Sir Orfeo professes to be a Breton lay, which is a ‘sub-genre of romance .’ As the poem is anonymous, there is uncertainty to where the influence for the poem has come from, but it is thought that it may come from an old French Conte and a Celtic Lai. The poem also takes major classical influence from the classical matter of ‘Orpheus and Eurydice, told by Virgil and Ovid,’ but Orfeo is arranged in ‘rhyming couplets’ which reflects the oral tradition it stems from, the poem takes many influences and this is what makes it one of the most complex and recognizable romance texts.

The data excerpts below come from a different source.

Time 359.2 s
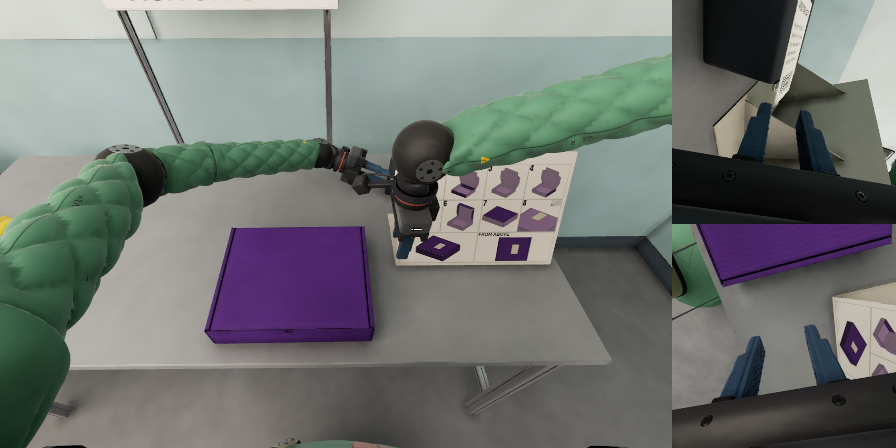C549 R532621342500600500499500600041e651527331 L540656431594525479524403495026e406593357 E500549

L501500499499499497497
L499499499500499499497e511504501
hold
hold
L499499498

In regards to anagnorisis in the poem, Orfeo has to un-recognise himself before he is able to be recognised. This unrecognizability comes at the point that Frye calls “the perilous journey ”. After losing his wife, Heurodis to the fairy king, he is self-exiled and leaves for the wilderness, in a search for her. Many other tales that Orfeo takes influence from, show the hero in search for their wives, in Orpheus he enters the underworld to attempt the recovery of Eurydice, who has been stung by a serpent, and the Celtic influences, like ‘the wooing of Etain’ Echaid leads an army to find his wife who has been taken by a fairy abductor. But in Sir Orfeo, Orfeo does not attempt to search for his wife at all. Orfeo rather spends ten years in the wilderness, grieving and playing his harp, surviving on wild berries taming the “wilde beasts ” and “alle pe foules ” with his music. But it is in doing this that he has completely given up the royal life he left behind “he no hadde birtle no hode/ no schert, no noper gode/bot his harp he toke algate .”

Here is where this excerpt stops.